Back in Jimmy’s apartment, Madame Mimi climbed the steps and went directly down the hall, past Jimmy’s bedroom, and through the next open door, with Kris and Jimmy trailing behind.
At the doorway, he stopped and turned to her. “I should probably tell you that . . .” He hesitated as though picking his words with care. “We’ve been trying to map how the Torso Killer is connected to this building and the Harmony Mission ever since Mimi felt it. It’s sort of a hobby . . . like the séances. I just don’t want you to be . . . freaked out.”
Frowning, Kris peeked over his shoulder into the room. Black-and-white photographs of severed body parts were taped to
the walls. Names and dates were written under each one. A map of Cleveland dotted with colored thumbtacks hung next to a broken window.
“Are you fucking kidding me?” she whispered, stepping into the room despite herself. It looked like the serial killer’s crime lab in a Hollywood slasher movie. Her horrified eyes fell to Jimmy and she took a step back. Liar. “What the . . .”

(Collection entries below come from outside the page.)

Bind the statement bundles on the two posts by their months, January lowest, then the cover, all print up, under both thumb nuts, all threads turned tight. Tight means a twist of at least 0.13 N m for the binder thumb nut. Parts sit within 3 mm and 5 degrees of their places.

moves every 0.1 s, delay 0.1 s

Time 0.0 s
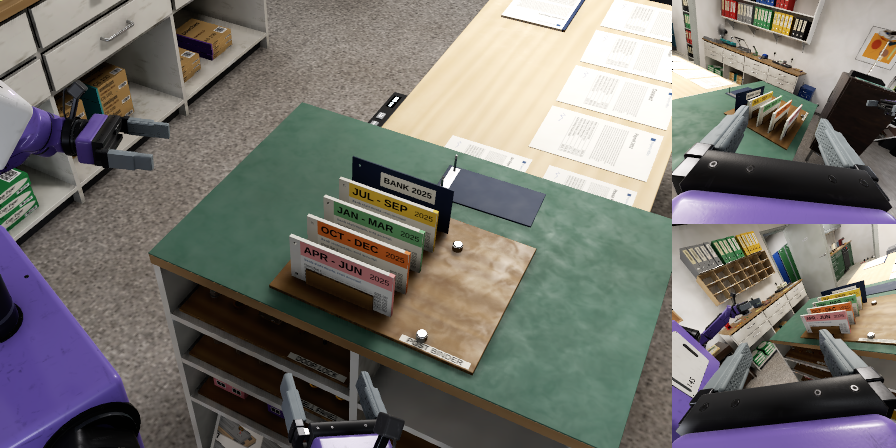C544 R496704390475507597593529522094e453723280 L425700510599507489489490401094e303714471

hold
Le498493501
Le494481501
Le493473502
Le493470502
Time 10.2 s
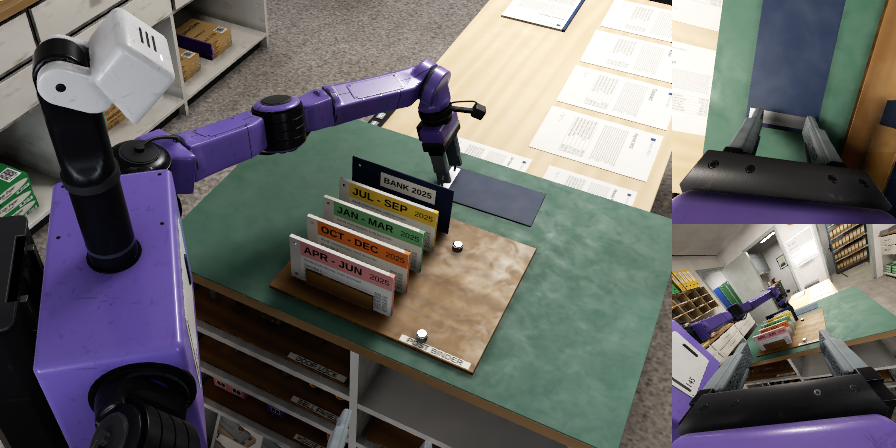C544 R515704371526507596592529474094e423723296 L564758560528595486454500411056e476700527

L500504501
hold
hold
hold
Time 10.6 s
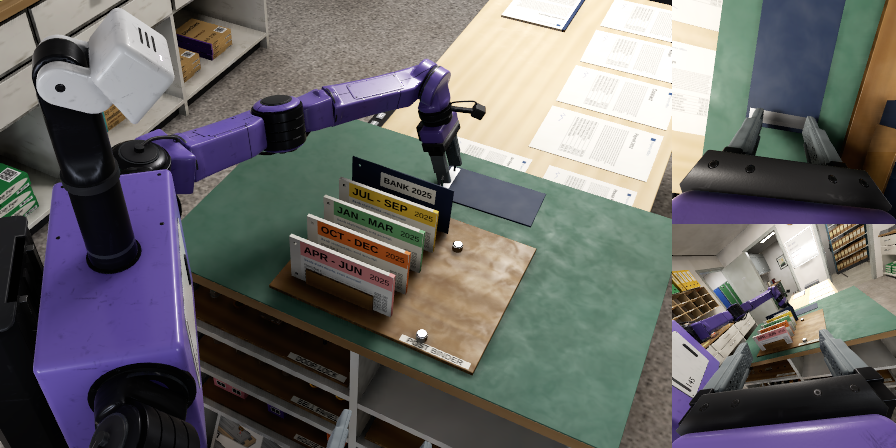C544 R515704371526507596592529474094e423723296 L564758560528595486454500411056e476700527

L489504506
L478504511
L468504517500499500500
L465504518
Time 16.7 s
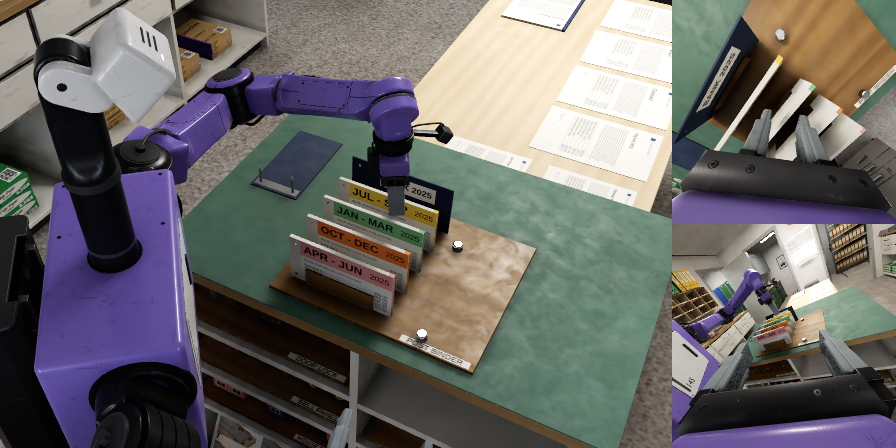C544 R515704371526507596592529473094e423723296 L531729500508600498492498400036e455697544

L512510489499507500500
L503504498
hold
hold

He held up his hands in self-defense. “Hey. It’s not what you think. We’re not ‘murder groupies,’ alright? We’re here for the victims.”
Mimi’s back hovered near a grainy photograph of a chewed-up section of an arm and a leg. The writing on the wall labeled it July 6, 1937, John Doe VII, Dismembered Body Pulled Out of the River, Head Never Found.
“It might have been him,” Mimi murmured. “He was a hobo. He rode the rails in from somewhere near . . . St. Louis, looking for work. He could’ve seen the mark and thought he’d found an open safe house.”
“A what?” Kris snapped. Her thoughts were spinning too fast to have patience with Mimi’s bullshit.
“Hobos left signs. Little pictographs for each other. Get bread here. Talk about Jesus for a free meal there. That sort of thing. Safe houses were empty spots where they could bed down for the night. Hex signs mean different things to different people. It might’ve been a sign of welcome.”
“So you’re saying that . . .” The black-and-white severed body parts were hard to imagine as a living, breathing man. “That guy there slept in my house?”
“Maybe.” Mimi stood for another minute, then shook her head. She moved past the photo to another one—a photograph of blackened bones. A photograph of a woman’s face was taped next to them. “No. It was a woman.”
Kris rolled her eyes. “And you think this Torso Killer came in and killed her.”
“That’s assuming there was just one of them,” Jimmy said. He walked over to the photograph of the woman. The name Rose Wallace was written on the wall below it. “If you look at the forensics—or what passed for forensics back then—the odds are good there was more than one killer.”